L’errore di fondo consiste nel credere che l’Italia, l’Europa e il mondo siano stati bloccati dalla pandemia ed ora occorra ripartire. Sbagliato o, meglio, non del tutto vero, nel senso che, ben prima del lockdown governativo, s’era instaurato un lockdown spirituale – a base di individualismo e, in definitiva, disperazione – rispetto al quale il confinamento domestico non ne è stato che il completamento. Se infatti è vero che da settimane ci hanno impedito di andare a Messa per preservare la nostra salute (cosa non senza verità), è altrettanto indiscutibile che già da decenni avevamo smesso di andarci per preservare la nostra pigrizia (cosa con troppa verità).

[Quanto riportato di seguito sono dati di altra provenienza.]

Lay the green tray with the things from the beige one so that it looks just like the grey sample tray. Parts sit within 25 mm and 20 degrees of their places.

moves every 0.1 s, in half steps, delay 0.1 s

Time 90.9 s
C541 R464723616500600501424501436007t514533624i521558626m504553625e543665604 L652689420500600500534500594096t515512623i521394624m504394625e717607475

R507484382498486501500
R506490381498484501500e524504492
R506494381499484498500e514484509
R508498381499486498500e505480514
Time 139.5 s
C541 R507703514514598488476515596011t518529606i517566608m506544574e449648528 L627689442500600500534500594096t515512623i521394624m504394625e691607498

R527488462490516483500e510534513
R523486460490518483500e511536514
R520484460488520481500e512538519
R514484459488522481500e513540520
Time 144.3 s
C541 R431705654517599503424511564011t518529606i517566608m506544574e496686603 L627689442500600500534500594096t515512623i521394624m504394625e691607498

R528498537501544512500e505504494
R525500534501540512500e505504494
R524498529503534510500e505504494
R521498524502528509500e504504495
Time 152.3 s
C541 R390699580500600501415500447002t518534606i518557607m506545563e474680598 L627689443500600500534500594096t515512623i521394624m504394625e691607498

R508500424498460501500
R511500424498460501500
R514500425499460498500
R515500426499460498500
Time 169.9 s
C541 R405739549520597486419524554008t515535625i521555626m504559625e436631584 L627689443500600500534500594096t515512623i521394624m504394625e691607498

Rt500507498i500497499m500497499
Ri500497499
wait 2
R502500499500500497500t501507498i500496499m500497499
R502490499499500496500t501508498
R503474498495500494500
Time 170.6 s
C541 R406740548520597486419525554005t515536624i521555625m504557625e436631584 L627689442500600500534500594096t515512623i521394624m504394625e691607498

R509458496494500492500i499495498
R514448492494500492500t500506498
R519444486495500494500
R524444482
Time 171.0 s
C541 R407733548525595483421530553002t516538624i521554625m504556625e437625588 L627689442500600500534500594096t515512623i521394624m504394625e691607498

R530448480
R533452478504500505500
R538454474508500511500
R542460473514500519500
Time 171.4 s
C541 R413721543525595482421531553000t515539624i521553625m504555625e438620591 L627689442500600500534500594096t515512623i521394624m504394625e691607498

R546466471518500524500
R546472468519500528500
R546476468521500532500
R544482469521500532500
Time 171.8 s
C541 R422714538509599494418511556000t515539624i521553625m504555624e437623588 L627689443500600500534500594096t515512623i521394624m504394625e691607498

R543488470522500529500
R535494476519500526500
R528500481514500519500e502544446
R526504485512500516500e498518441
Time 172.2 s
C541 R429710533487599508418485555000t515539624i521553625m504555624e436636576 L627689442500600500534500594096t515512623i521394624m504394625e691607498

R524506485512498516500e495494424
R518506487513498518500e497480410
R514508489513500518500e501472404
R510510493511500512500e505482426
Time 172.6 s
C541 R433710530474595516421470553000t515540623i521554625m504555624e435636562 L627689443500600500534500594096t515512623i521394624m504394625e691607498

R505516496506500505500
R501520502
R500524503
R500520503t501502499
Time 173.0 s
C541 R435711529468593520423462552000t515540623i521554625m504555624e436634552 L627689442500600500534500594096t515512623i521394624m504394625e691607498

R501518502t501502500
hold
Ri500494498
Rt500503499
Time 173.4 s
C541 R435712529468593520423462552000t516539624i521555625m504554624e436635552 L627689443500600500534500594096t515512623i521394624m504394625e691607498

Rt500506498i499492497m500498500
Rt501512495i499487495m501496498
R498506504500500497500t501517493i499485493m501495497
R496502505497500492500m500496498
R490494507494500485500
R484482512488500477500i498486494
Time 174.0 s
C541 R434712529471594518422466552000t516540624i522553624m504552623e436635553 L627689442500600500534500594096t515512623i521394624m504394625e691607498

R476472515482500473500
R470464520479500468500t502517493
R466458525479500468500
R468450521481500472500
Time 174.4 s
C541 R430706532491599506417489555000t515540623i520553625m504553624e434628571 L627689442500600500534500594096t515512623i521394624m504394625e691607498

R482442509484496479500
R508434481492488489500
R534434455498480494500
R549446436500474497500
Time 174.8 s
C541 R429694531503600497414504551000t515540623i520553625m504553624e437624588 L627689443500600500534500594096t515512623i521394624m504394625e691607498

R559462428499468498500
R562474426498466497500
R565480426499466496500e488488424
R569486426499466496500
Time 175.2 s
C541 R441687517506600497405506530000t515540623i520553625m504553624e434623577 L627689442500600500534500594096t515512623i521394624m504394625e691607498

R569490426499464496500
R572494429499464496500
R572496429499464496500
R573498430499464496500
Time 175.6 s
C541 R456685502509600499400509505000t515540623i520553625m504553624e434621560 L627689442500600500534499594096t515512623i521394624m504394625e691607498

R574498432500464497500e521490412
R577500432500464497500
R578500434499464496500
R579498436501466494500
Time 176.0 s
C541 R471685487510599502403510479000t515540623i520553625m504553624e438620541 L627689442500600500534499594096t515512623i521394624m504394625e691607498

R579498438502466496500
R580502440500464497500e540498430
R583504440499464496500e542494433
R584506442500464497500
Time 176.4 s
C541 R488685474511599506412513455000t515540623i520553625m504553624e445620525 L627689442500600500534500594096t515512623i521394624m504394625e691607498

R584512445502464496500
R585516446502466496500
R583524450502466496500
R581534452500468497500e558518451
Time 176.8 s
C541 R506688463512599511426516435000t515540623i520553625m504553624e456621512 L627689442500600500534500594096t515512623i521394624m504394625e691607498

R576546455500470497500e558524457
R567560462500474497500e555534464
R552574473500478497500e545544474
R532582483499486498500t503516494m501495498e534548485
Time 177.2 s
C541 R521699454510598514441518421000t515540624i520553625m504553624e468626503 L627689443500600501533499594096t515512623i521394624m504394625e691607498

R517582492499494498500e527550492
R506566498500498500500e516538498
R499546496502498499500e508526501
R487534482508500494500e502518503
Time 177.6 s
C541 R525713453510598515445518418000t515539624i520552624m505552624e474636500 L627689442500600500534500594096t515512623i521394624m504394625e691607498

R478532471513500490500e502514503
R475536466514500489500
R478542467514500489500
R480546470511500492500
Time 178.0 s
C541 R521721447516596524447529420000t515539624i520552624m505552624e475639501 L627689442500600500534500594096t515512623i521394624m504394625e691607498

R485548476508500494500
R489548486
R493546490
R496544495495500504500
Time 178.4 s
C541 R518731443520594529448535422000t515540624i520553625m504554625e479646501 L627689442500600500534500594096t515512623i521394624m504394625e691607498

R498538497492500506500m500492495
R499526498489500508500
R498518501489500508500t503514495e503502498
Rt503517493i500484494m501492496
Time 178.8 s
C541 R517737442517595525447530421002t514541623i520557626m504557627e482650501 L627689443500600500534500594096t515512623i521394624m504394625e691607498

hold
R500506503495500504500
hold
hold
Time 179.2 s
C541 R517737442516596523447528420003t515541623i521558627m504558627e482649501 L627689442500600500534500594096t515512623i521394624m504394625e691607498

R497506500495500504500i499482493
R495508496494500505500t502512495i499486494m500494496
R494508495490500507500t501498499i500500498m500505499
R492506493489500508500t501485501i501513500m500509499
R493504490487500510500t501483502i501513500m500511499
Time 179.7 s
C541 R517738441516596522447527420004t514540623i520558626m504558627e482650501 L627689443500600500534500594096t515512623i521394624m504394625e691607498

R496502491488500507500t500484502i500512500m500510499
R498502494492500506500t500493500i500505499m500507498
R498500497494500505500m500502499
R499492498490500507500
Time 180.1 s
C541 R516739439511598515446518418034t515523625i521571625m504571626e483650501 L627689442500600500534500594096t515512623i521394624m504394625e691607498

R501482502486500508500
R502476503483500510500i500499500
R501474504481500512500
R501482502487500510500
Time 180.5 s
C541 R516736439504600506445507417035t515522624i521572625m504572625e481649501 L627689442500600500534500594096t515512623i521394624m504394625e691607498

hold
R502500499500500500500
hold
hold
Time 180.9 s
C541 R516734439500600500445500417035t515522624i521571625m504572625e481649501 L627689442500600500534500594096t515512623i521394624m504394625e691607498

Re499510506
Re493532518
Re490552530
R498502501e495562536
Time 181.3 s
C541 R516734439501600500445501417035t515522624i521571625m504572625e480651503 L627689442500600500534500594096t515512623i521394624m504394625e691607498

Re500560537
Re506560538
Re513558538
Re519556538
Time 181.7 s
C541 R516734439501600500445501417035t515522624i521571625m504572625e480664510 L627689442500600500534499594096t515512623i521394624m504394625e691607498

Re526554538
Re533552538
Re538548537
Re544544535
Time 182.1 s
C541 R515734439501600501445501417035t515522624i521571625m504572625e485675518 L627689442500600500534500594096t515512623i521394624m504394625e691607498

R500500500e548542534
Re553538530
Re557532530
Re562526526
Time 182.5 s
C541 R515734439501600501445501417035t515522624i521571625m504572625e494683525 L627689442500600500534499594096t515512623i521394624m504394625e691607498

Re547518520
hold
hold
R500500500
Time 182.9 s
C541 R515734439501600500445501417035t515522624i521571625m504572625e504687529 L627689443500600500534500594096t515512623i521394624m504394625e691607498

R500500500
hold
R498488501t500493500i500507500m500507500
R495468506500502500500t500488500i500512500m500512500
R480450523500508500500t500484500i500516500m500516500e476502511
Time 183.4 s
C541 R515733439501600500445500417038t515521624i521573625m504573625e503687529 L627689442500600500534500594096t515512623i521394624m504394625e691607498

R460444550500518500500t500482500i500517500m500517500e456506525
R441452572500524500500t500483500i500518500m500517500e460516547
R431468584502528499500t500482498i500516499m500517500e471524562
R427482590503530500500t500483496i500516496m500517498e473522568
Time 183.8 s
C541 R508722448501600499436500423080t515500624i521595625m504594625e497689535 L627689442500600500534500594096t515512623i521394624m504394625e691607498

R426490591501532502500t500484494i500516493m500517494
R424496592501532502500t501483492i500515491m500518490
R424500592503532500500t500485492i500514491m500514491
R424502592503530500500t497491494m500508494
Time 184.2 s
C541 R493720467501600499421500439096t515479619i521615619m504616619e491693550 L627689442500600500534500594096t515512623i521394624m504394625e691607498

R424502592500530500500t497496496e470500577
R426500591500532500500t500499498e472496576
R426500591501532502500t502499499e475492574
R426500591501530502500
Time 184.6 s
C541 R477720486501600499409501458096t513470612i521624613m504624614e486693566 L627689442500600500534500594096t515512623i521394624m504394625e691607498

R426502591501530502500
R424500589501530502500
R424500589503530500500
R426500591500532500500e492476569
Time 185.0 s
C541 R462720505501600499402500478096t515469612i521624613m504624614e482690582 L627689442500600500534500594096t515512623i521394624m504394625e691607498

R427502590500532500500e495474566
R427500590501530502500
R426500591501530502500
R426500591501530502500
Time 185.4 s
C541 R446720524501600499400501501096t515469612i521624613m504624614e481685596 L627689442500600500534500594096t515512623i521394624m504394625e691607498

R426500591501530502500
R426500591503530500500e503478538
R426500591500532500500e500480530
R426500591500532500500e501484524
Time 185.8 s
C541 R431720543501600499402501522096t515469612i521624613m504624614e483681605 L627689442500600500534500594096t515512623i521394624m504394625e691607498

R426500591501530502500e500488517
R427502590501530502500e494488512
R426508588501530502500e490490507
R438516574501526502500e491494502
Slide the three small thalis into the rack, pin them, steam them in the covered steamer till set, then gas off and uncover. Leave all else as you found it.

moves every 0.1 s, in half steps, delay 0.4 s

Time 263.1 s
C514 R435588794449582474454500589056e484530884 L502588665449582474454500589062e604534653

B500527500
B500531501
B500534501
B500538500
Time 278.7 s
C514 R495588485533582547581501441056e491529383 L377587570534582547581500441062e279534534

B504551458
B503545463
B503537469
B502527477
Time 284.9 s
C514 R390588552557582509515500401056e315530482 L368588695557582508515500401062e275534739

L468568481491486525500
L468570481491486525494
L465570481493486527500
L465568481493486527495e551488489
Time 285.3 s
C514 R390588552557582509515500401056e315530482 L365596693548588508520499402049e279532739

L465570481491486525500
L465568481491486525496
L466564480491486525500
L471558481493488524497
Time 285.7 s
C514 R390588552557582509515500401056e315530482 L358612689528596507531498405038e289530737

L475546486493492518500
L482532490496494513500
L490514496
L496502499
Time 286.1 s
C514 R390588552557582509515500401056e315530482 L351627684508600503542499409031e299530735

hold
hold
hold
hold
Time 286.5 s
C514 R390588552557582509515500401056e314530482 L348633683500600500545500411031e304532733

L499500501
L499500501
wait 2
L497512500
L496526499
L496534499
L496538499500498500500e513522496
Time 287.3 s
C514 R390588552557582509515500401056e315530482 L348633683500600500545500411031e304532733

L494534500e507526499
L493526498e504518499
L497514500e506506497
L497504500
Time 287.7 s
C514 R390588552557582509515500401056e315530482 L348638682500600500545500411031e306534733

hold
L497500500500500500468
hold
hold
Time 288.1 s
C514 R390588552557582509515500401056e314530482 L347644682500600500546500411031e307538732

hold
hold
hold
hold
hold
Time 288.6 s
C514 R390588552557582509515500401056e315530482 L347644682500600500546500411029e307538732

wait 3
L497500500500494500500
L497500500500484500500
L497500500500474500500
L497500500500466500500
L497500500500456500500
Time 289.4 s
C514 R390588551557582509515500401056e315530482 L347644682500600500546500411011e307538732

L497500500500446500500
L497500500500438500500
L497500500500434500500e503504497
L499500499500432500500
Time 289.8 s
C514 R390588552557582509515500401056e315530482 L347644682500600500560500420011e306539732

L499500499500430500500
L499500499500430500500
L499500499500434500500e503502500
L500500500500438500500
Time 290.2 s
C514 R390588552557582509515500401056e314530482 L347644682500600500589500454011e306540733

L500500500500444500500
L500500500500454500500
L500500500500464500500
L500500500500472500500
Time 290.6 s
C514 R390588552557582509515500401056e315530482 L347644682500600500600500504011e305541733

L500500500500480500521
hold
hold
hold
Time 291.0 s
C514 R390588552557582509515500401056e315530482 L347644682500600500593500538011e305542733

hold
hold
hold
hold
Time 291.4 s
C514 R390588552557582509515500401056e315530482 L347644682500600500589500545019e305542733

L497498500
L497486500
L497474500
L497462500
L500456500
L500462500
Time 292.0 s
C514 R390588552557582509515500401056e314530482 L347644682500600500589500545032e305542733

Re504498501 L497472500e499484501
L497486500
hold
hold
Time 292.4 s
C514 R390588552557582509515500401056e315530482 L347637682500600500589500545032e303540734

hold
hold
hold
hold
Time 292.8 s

Motivo per cui – senza sperare che ce lo chiedano Giuseppe Conte e Rocco Casalino – spetta a noi capire che, da domani, la ripartenza sarà cristiana o non sarà. Perché, scusate tanto, ma per spronarci a tornare a lavorare, produrre e consumare bastano e avanzano Kim Jong-un o un qualsiasi dittatoruncolo comunista. Invece qui non si tratta di tornare a lavorare, produrre e consumare: qui si tratta di tornare a vivere, di tornare a sperare; e se per qualcuno sperare significa attendere, che so, un nuovo summit europeo, si accomodi. Per me la faccenda resta molto diversa, con il suo alfa e il suo omega in quella fede messa fra parentesi la quale non ci può essere ripartenza per il semplice fatto che non c’è direzione.